In [2]:

%load_ext rpy2.ipython
%matplotlib inline

In [3]:

import matplotlib.pyplot as plt
import numpy as np
import numpy.random as rnd
from scipy import stats
import sympy as sym
from IPython.display import Image

plt.rcParams['figure.figsize'] = (20, 7)

Rare-event simulation¶

Lecture 3¶

Patrick Laub, Institut de Science Financière et d’Assurances¶

Agenda¶

Show you Markov chain Monte Carlo (MCMC)
Go back to finish Markov chain example
Explain MCMC

MCMC: inputs¶

Inputs:

$f_X(x)$, the target density (known up to a normalising constant),
$q(y \mid x)$, a transition kernel, gives the density of proposing a jump to $y$ given we're currently at $x$,
$X_0$, our starting position, and $R$ the number of replicates we want.

Outputs: $X_1, \dots, X_R \sim f_X(x)$, dependent but i.d.

An example:

target is $f_X(x) \propto 2 + \sin(x)$ for $x \in [0, 4\pi]$,
we propose $(Y \mid X) \sim \mathsf{Uniform}(X-1, X+1)$, so $q(y \mid x) = \frac12 1\{ |y-x| \le 1 \}$,
start at $X_0 = 2\pi$, and ask for $R = 10^6$ samples.

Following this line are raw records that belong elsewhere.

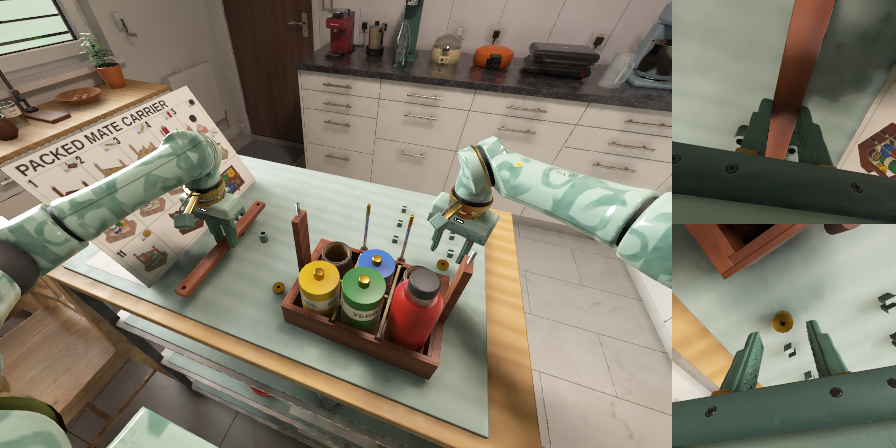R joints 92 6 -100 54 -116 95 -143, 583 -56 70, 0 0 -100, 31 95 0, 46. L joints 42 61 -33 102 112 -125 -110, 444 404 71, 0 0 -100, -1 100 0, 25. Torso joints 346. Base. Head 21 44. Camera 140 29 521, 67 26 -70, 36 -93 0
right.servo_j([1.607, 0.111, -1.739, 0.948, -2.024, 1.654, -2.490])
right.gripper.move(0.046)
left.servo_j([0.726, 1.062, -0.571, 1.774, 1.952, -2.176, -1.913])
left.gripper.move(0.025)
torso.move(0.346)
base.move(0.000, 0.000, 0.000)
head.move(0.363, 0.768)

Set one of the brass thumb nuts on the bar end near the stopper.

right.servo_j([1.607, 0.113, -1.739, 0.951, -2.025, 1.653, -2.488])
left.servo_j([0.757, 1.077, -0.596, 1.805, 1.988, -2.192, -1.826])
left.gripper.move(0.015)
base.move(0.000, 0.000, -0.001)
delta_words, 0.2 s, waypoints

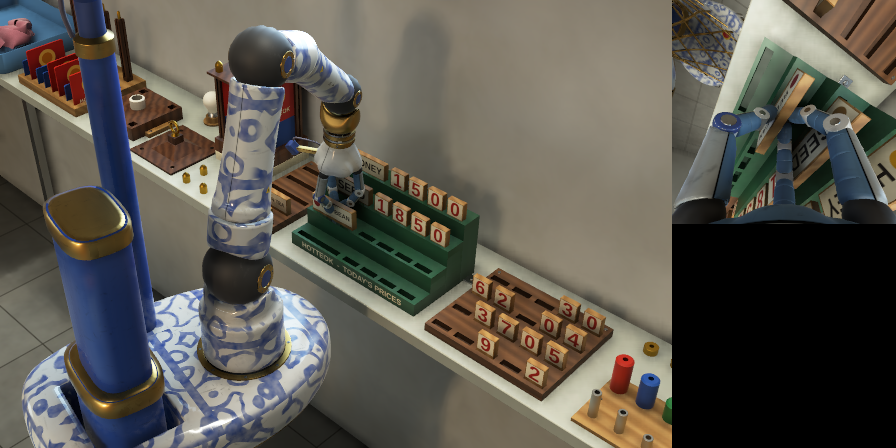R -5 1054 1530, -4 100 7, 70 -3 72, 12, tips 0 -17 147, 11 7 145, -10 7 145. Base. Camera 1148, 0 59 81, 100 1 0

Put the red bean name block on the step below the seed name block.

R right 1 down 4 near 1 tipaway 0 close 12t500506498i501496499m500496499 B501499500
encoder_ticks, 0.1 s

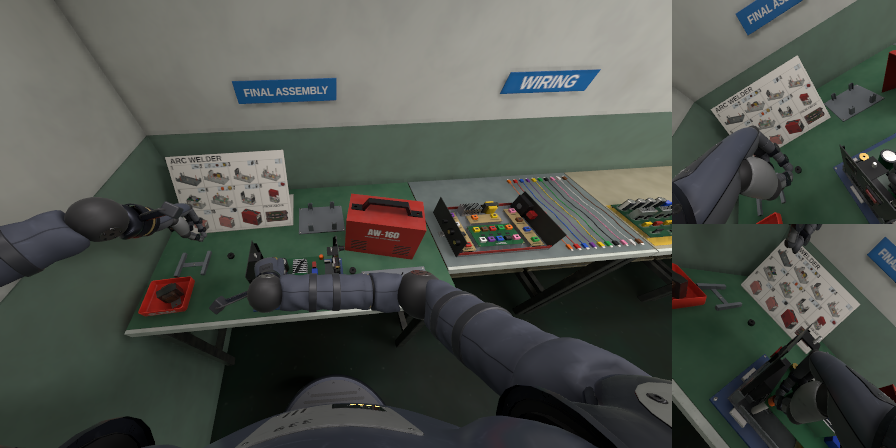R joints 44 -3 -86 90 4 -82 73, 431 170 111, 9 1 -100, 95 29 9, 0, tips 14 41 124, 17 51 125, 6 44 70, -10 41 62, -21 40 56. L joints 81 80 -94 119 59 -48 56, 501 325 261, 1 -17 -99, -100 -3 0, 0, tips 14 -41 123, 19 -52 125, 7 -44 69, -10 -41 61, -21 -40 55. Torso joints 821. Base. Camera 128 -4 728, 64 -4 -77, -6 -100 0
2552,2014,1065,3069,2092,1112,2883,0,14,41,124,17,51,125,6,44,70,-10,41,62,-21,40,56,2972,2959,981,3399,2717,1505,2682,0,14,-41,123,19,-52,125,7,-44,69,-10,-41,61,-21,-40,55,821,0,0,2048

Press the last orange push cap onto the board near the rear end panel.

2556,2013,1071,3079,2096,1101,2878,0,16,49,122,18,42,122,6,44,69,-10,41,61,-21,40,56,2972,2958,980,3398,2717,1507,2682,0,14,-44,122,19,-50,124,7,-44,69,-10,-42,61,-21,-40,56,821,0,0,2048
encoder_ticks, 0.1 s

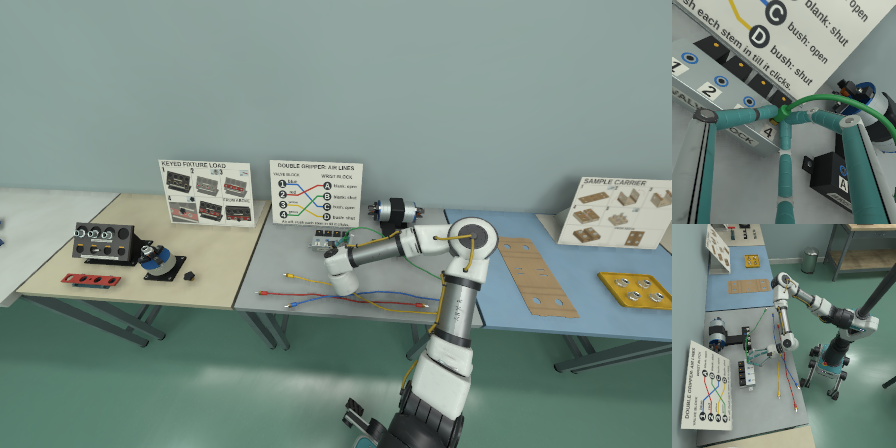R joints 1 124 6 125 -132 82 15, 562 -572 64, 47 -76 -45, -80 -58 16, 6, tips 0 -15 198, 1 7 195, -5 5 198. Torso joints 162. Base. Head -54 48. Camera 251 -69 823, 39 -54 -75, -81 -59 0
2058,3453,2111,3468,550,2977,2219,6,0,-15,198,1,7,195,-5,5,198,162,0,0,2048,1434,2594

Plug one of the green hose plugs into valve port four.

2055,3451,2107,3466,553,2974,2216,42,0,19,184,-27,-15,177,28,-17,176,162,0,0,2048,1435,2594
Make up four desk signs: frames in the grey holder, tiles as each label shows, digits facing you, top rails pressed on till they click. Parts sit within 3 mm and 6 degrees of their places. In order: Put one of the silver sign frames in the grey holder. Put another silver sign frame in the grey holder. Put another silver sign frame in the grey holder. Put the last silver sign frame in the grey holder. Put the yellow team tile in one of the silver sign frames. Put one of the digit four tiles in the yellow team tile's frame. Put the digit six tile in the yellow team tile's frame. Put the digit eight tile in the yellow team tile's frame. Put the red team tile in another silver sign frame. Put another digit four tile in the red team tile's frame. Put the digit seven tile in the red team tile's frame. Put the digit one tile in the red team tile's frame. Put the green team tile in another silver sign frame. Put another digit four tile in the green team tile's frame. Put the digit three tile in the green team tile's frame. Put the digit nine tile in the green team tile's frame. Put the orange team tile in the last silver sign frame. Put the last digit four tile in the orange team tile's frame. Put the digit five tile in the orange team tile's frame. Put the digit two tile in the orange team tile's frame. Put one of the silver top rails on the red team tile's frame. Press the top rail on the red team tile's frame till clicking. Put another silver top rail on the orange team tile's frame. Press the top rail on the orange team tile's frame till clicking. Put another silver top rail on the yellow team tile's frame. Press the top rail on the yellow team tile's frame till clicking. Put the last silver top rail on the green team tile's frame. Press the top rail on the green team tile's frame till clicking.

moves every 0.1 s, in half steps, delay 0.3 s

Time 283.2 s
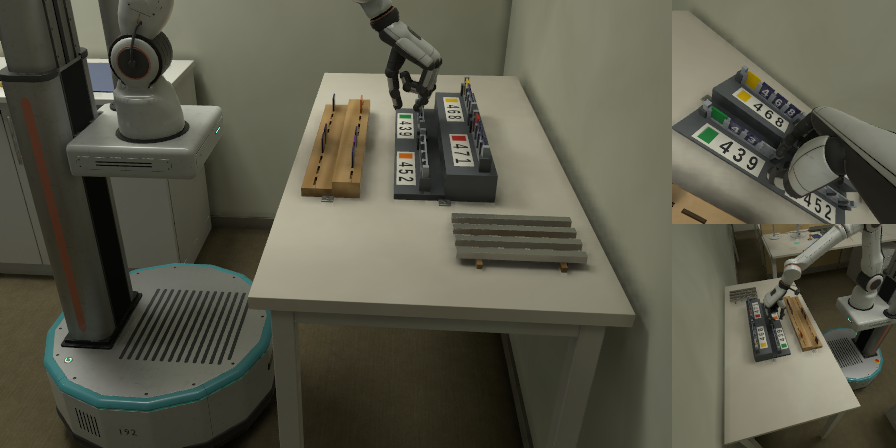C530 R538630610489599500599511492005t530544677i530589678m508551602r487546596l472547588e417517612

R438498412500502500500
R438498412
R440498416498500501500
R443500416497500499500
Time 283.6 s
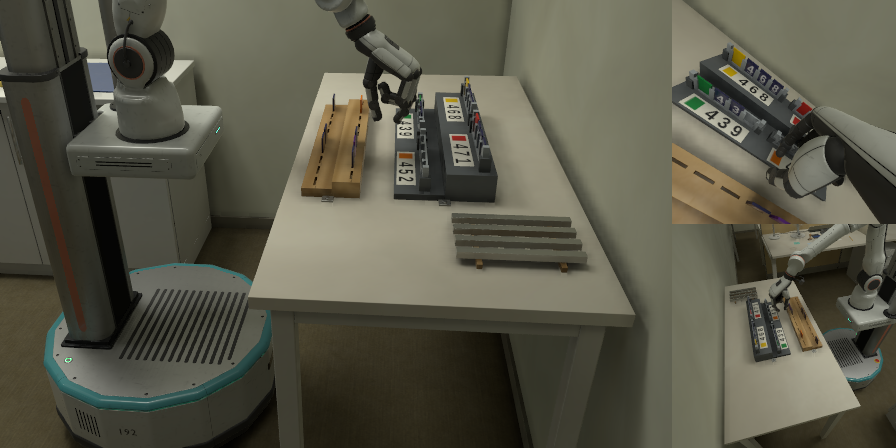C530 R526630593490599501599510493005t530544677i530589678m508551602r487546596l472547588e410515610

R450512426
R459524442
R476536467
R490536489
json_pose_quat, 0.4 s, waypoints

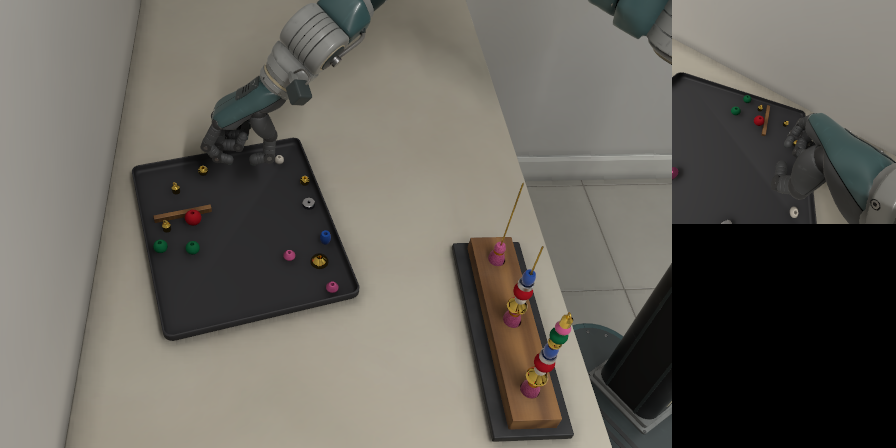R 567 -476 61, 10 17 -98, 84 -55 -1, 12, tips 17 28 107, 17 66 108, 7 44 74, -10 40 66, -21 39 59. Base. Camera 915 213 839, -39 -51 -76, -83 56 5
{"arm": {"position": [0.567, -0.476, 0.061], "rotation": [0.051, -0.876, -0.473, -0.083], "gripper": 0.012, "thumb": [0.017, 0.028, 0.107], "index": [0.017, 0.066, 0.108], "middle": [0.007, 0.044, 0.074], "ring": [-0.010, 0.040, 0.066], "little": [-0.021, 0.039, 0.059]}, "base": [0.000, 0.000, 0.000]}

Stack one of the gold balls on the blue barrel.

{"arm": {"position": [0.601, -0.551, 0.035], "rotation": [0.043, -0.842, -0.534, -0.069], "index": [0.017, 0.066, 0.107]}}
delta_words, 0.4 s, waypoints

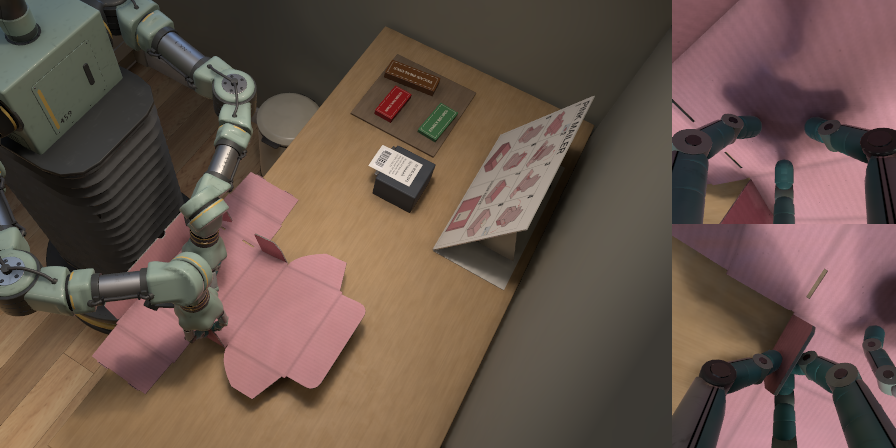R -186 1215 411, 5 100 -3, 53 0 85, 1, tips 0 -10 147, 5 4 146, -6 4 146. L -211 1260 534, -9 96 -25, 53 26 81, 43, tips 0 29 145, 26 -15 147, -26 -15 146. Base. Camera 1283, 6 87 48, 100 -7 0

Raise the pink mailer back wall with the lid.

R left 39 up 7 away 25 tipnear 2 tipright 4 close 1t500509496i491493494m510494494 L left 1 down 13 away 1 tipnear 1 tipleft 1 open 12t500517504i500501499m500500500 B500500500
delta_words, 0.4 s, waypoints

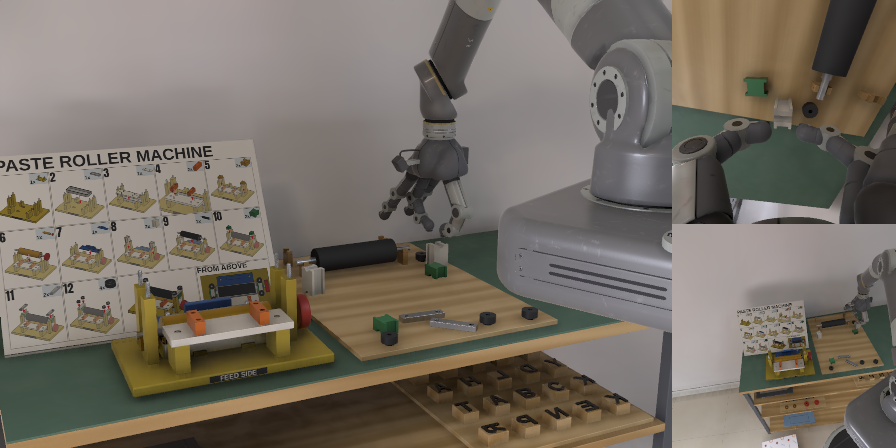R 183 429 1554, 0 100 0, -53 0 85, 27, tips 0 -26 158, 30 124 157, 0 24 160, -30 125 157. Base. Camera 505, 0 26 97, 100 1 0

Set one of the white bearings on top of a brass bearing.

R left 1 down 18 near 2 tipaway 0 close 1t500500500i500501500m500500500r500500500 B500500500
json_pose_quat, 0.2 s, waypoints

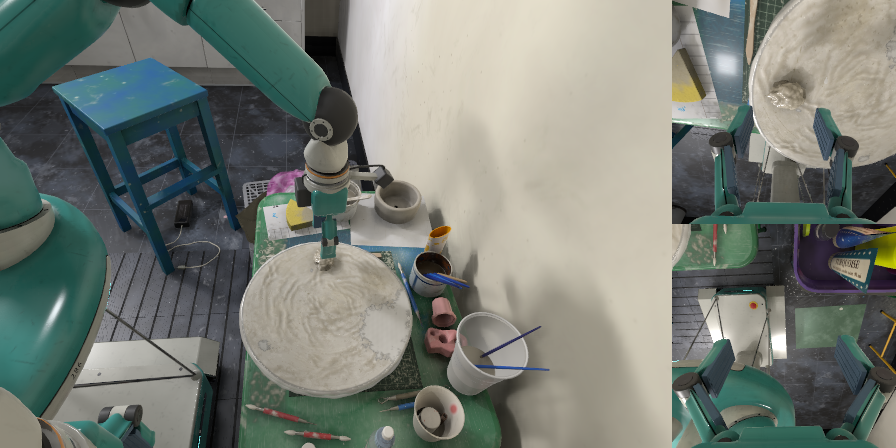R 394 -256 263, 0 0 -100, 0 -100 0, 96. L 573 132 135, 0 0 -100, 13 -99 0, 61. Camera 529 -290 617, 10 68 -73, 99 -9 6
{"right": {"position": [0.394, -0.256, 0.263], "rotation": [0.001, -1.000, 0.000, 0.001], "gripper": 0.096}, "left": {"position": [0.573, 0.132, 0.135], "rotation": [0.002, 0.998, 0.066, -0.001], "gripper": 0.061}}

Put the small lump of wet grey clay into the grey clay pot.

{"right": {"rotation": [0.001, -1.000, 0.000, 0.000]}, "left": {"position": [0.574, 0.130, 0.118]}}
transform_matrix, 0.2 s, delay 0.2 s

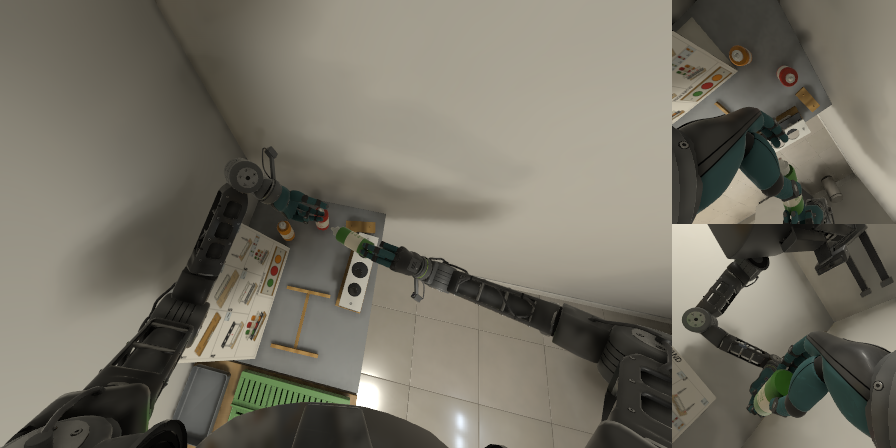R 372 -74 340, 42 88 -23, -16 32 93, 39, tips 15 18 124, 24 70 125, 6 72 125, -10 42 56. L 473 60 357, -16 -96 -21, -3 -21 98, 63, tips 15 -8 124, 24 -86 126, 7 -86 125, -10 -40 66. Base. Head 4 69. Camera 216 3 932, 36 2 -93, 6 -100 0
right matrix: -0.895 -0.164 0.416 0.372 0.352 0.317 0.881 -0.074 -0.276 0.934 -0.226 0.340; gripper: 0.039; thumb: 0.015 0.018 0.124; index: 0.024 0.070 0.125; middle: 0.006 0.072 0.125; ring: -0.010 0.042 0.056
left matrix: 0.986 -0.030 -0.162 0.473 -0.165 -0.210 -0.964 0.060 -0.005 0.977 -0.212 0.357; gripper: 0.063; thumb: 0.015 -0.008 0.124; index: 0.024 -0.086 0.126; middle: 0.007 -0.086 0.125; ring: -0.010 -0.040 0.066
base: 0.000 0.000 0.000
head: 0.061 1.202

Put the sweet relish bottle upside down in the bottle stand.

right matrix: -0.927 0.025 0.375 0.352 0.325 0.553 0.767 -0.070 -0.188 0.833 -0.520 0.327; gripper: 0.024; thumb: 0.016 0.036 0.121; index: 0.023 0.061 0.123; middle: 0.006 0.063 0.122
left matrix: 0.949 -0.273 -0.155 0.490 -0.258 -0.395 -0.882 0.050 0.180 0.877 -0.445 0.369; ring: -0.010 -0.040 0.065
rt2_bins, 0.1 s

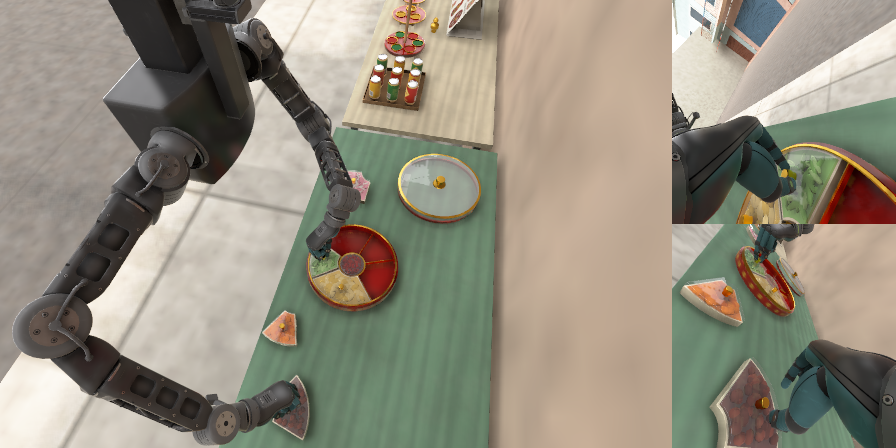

MCMC: Metropolis–Hastings algorithm¶

Inputs: target density $f_X(x)$, transition kernel $q(y \mid x)$, starting position $X_0$, and desired number of replicates $R$.

Definition: $$\alpha(X,Y) := \min\Bigl\{ \frac{ f_X(Y) \, q(X \mid Y) }{ f_X(X) \, q(Y \mid X) } , 1 \Bigr\} .$$

To generate the $r$-th random variable:
$\quad$ Make a proposal $Y$ from $q(\,\cdot\, \mid X_{r-1})$
$\quad$ With probability $\alpha(X_{r-1}, Y)$:
$\quad$ $\quad$ We accept the proposal
$\quad$ $\quad$ $X_r \gets Y$
$\quad$ Otherwise:
$\quad$ $\quad$ We reject and stay where we are
$\quad$ $\quad$ $X_r \gets X_{r-1}$
Return $(X_1, \dots, X_R)$

For $r = 1$ to $R$
$\quad$ $Y \sim q(\,\cdot\, \mid X_{r-1})$
$\quad$ $U \sim \mathsf{Unif}(0,1)$
$\quad$ If $U \le \alpha(X_{r-1}, Y) = \min\bigl\{ \frac{ f_X(Y) \, q(X_{r-1} \mid Y) }{ f_X(X_{r-1}) \, q(Y \mid X_{r-1}) } , 1 \bigr\} $
$\quad$ $\quad$ $X_r \gets Y$
$\quad$ Else
$\quad$ $\quad$ $X_r \gets X_{r-1}$
$\quad$ End If
End For
Return $(X_1, \dots, X_R)$

Prepare yourself to see the coolest animation ever..¶

Animation

How does MCMC help with rare event estimation?¶

Multiple ways. One method is the Improved Cross-Entropy method.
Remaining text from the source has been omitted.